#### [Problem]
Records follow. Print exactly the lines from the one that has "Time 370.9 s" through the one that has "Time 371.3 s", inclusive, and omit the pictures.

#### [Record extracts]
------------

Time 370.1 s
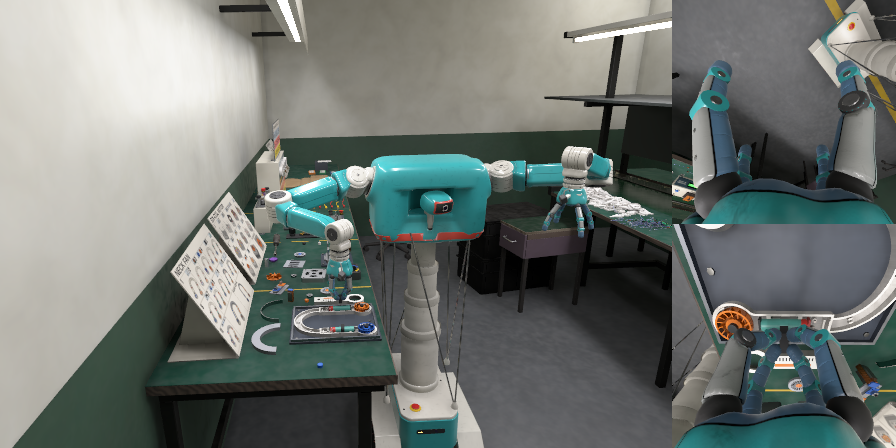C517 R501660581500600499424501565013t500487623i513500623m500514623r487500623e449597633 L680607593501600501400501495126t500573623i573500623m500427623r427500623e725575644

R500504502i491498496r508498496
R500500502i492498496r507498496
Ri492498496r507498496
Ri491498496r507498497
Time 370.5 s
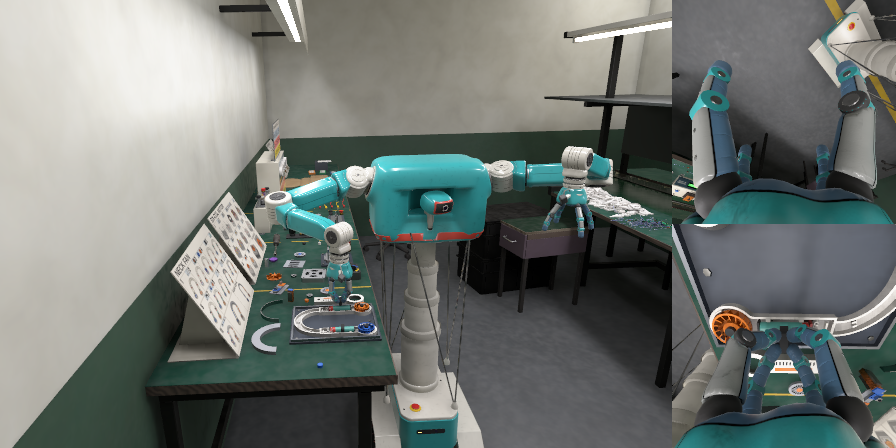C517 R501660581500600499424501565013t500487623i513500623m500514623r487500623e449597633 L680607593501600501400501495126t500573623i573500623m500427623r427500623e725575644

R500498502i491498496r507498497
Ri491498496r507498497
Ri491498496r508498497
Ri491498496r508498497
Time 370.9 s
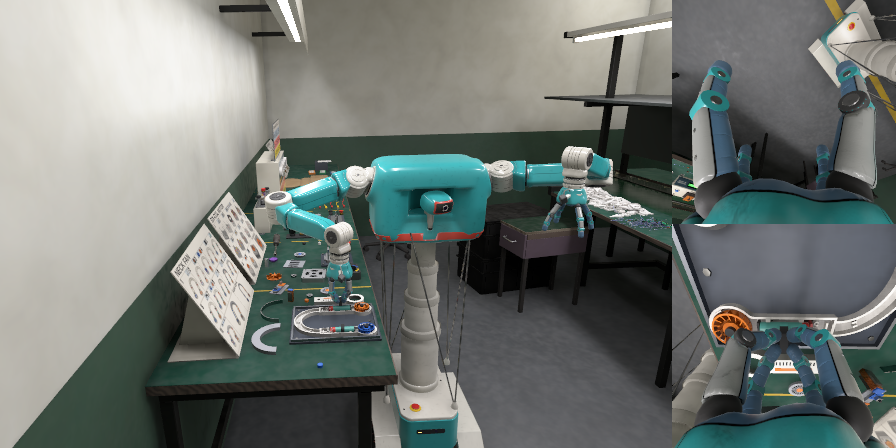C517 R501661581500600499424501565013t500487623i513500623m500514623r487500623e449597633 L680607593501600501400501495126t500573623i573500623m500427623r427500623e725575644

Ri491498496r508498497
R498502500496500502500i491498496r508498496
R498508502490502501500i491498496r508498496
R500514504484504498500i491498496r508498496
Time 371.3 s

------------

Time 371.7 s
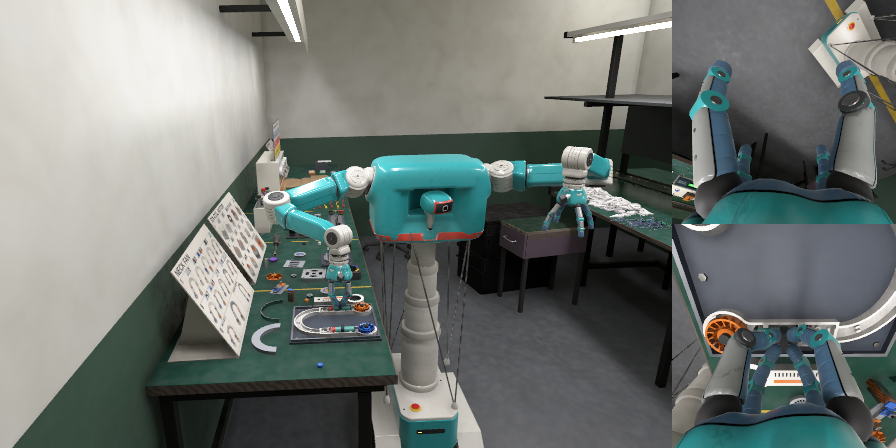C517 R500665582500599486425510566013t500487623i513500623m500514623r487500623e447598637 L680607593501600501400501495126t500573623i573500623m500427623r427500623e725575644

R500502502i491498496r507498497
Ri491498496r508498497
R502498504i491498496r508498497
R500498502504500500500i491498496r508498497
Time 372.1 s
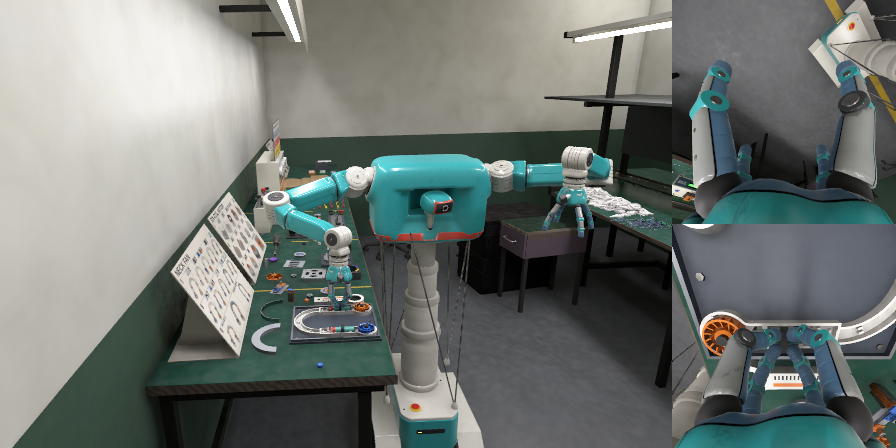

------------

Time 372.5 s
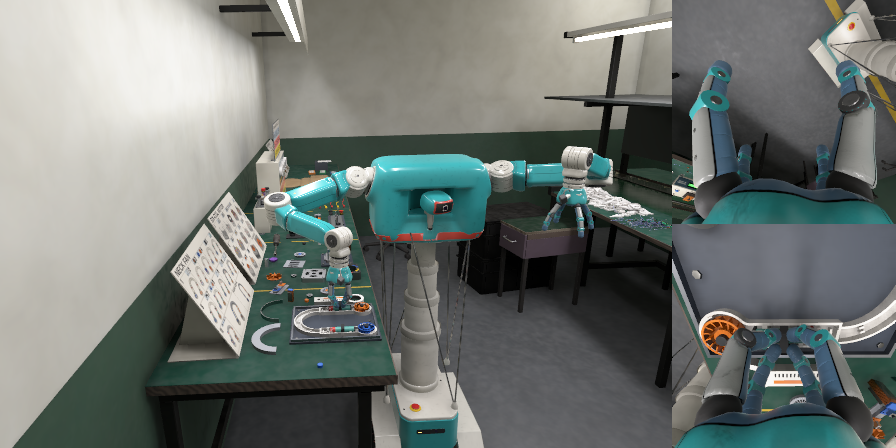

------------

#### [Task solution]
Time 370.9 s
C517 R501661581500600499424501565013t500487623i513500623m500514623r487500623e449597633 L680607593501600501400501495126t500573623i573500623m500427623r427500623e725575644

Ri491498496r508498497
R498502500496500502500i491498496r508498496
R498508502490502501500i491498496r508498496
R500514504484504498500i491498496r508498496
Time 371.3 s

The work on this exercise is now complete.